Madeleine Stöckli, CEO der B. Braun Medical AG, durchlief als Naturwissenschaftlerin und Betriebsökonomin ein breites Feld an Funktionen und ist überzeugt, dass Karrieren nicht durch Zufall entstehen. Man könnte aber auch Chancen verpassen, wenn man sich strikt an einen Plan hält.

Hatten Sie als Kind einen Traumberuf?

Ja, ich wollte Hoteldirektorin werden. Damals waren Hotels noch etwas ganz Besonderes und Faszinierendes für mich.

Heute sind Sie CEO der B. Braun Medical AG. Wie planten Sie Ihre Karriere?

Überhaupt nicht. Karrieren lassen sich nicht planen. Ich hielt stets die Augen offen, war bereit, Risiken einzugehen und packte Chancen.

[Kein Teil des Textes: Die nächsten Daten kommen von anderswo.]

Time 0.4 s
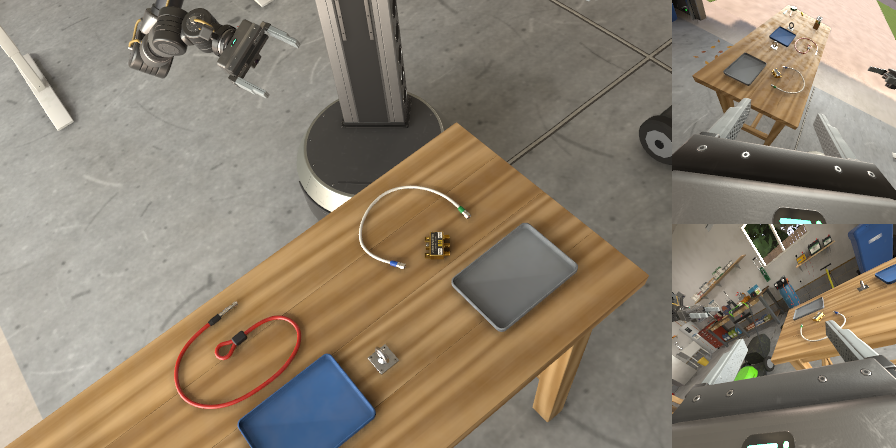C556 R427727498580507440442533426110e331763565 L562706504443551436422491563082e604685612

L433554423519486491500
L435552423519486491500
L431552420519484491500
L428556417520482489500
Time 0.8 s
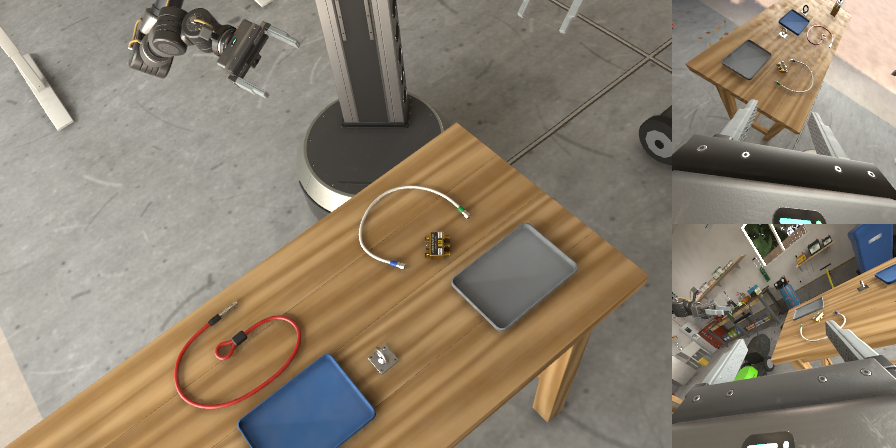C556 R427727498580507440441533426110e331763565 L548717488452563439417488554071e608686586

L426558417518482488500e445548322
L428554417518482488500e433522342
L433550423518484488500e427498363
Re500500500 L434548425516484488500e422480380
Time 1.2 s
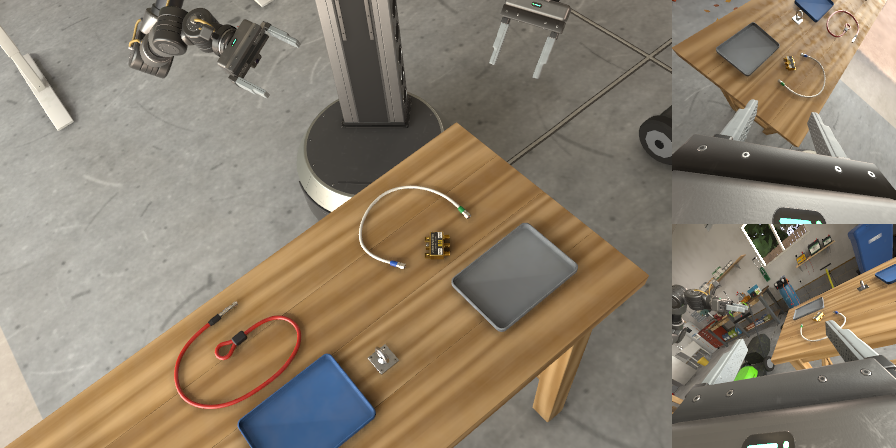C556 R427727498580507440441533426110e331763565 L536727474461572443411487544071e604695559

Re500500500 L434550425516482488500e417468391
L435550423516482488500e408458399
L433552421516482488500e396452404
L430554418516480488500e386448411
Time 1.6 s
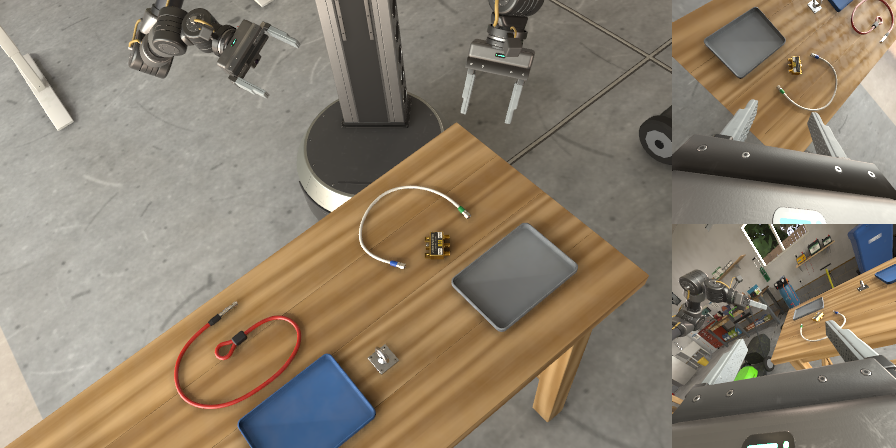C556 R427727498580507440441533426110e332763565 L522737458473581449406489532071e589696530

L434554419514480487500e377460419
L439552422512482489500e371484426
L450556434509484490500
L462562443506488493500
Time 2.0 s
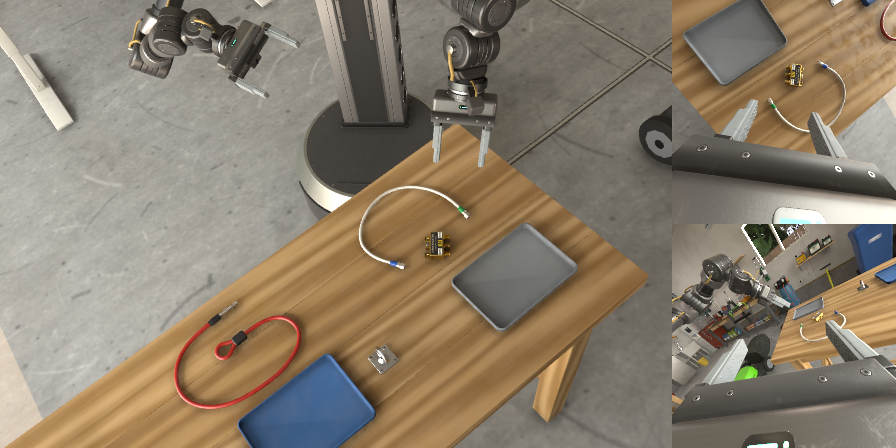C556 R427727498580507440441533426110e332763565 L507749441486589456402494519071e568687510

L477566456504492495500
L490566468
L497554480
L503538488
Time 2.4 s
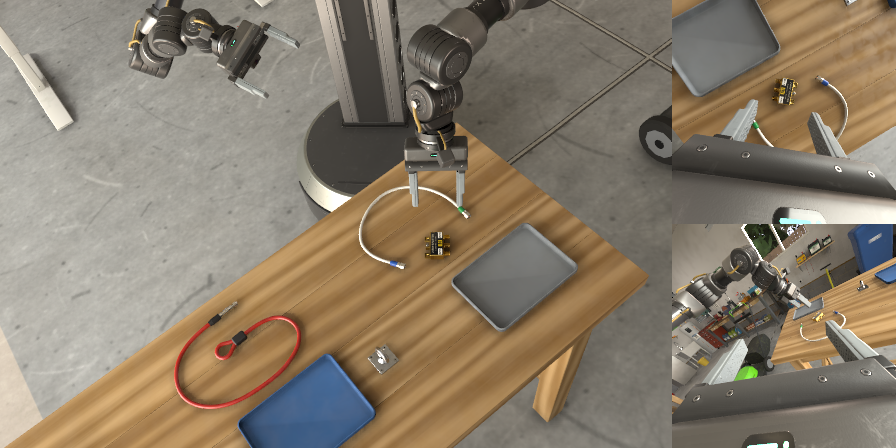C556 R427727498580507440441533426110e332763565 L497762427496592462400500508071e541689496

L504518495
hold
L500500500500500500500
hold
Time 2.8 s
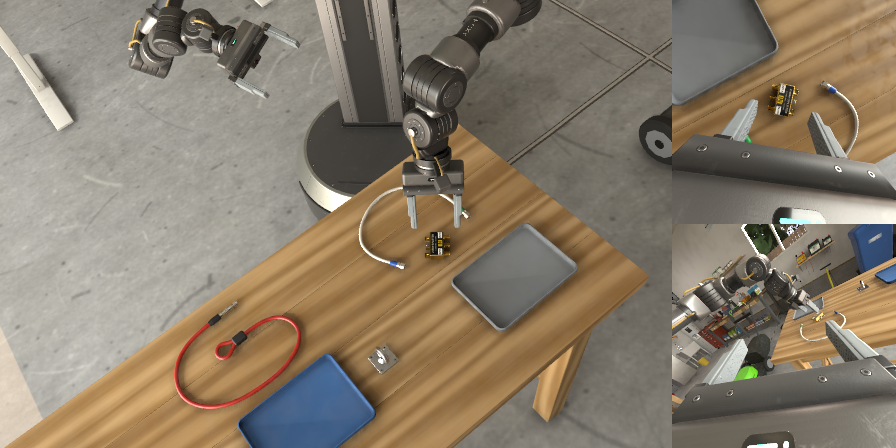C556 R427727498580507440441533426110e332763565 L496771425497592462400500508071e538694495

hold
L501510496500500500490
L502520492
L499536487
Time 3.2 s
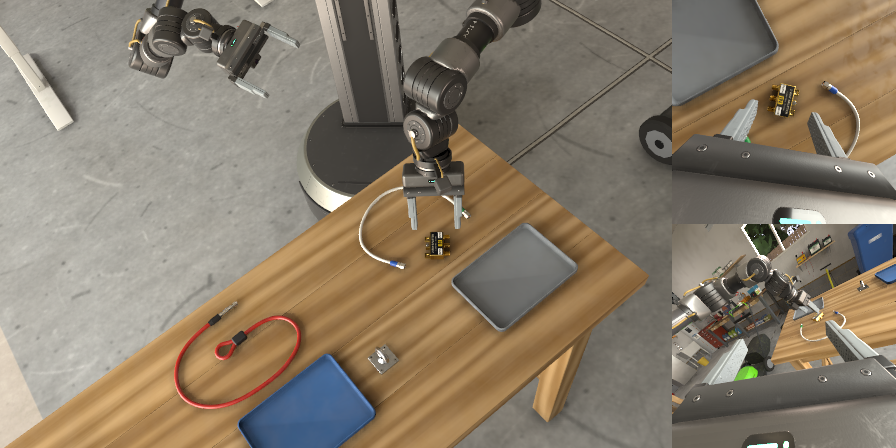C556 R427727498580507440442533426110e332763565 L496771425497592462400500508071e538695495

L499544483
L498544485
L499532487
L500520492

Würden Sie sagen, Ihre Karriere beruht auf Zufall?

Nein, auf keinen Fall. Meine Karriere verlief aber auch nicht gradlinig nach einem Plan. Von meiner Ausbildung her bin ich sehr breit aufgestellt: Ich bin Naturwissenschaftlerin und Betriebsökonomin. Zudem besitze ich ein Flair für Sprachen. Dieser Hintergrund öffnete mir viele Türen. Als neugieriger und vielseitig interessierter Mensch übte ich verschiedene Funktionen aus, vom Marketing über Forschung und Entwicklung bis hin zur Kommunikations- und Finanzleitung. So bahnte sich mein Weg ins Management.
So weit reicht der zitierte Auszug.